Utricularia aureomaculata

Scientific classification
- Kingdom: Plantae
- Clade: Embryophytes
- Clade: Tracheophytes
- Clade: Angiosperms
- Clade: Eudicots
- Clade: Asterids
- Order: Lamiales
- Family: Lentibulariaceae
- Genus: Utricularia
- Subgenus: Utricularia subg. Utricularia
- Section: Utricularia sect. Steyermarkia
- Species: U. aureomaculata
- Binomial name: Utricularia aureomaculata Steyerm.

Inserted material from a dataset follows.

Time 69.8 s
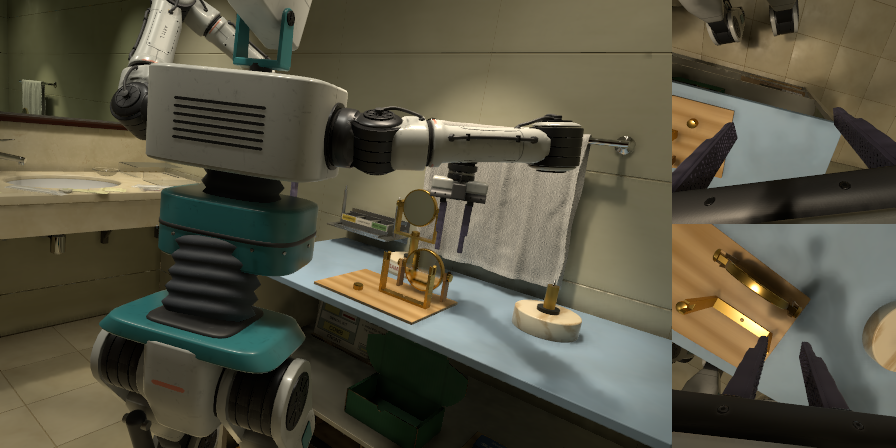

= Utricularia aureomaculata =

- Genus: Utricularia
- Species: aureomaculata
- Authority: Steyerm.

Species of carnivorous plant

Utricularia aureomaculata is a small, probably annual, lithophyte carnivorous plant that belongs to the genus Utricularia. U. aureomaculata is endemic to Venezuela and is only known from three locations: the type location on Ptari-tepui in the Venezuelan state of Bolívar, one other location from Ptari-tepuí, and also from Amaruay-tepui. It grows as a terrestrial lithophyte on moist mossy bluffs. It has been collected in flower in May, October, and November. It was originally described and published by Julian Alfred Steyermark in 1953.